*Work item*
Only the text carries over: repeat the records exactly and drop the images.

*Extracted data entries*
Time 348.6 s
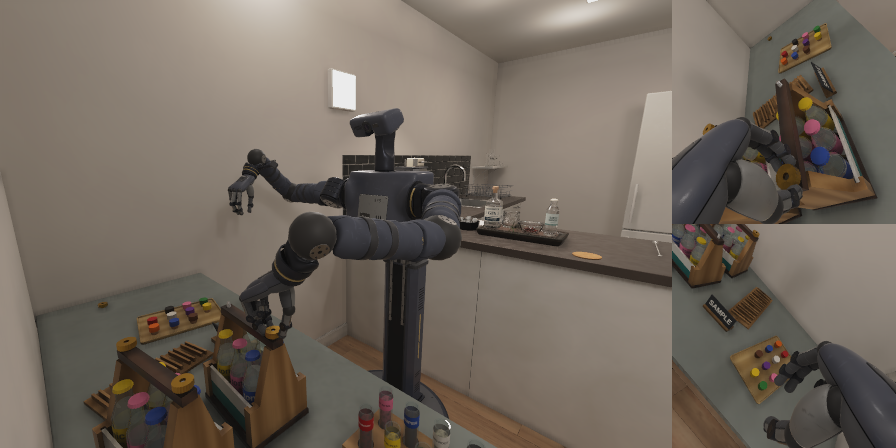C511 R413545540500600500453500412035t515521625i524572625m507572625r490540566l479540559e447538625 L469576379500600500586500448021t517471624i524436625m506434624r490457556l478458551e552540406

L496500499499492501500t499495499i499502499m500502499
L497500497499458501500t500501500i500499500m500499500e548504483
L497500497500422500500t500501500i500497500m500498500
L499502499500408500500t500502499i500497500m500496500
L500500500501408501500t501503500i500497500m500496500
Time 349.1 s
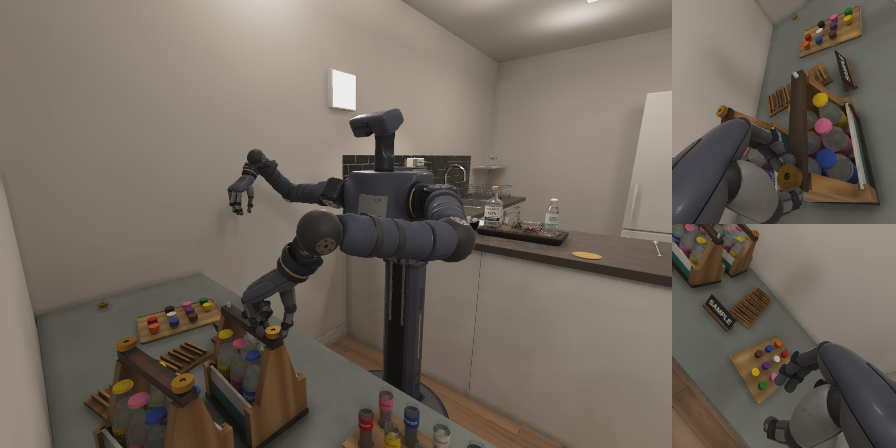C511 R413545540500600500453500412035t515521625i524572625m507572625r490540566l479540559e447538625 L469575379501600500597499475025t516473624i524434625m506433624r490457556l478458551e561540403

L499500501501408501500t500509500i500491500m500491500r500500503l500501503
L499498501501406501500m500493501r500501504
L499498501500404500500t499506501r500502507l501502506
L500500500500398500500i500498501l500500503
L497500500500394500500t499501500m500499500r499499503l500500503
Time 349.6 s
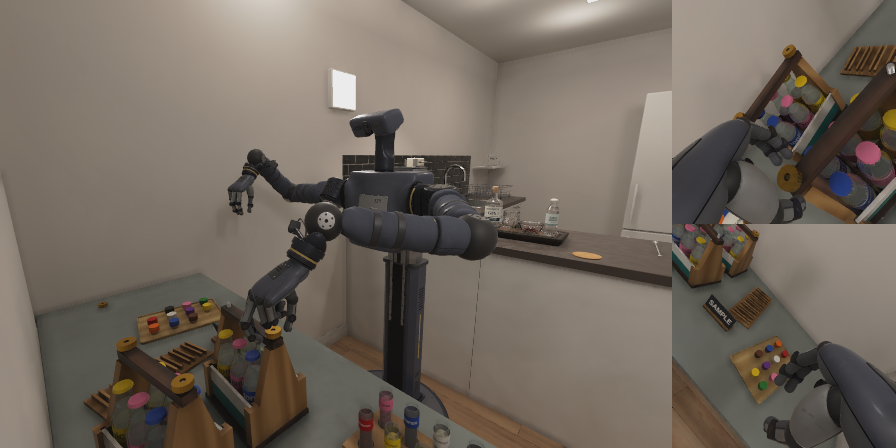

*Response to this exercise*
Time 348.6 s
C511 R413545540500600500453500412035t515521625i524572625m507572625r490540566l479540559e447538625 L469576379500600500586500448021t517471624i524436625m506434624r490457556l478458551e552540406

L496500499499492501500t499495499i499502499m500502499
L497500497499458501500t500501500i500499500m500499500e548504483
L497500497500422500500t500501500i500497500m500498500
L499502499500408500500t500502499i500497500m500496500
L500500500501408501500t501503500i500497500m500496500
Time 349.1 s
C511 R413545540500600500453500412035t515521625i524572625m507572625r490540566l479540559e447538625 L469575379501600500597499475025t516473624i524434625m506433624r490457556l478458551e561540403

L499500501501408501500t500509500i500491500m500491500r500500503l500501503
L499498501501406501500m500493501r500501504
L499498501500404500500t499506501r500502507l501502506
L500500500500398500500i500498501l500500503
L497500500500394500500t499501500m500499500r499499503l500500503
Time 349.6 s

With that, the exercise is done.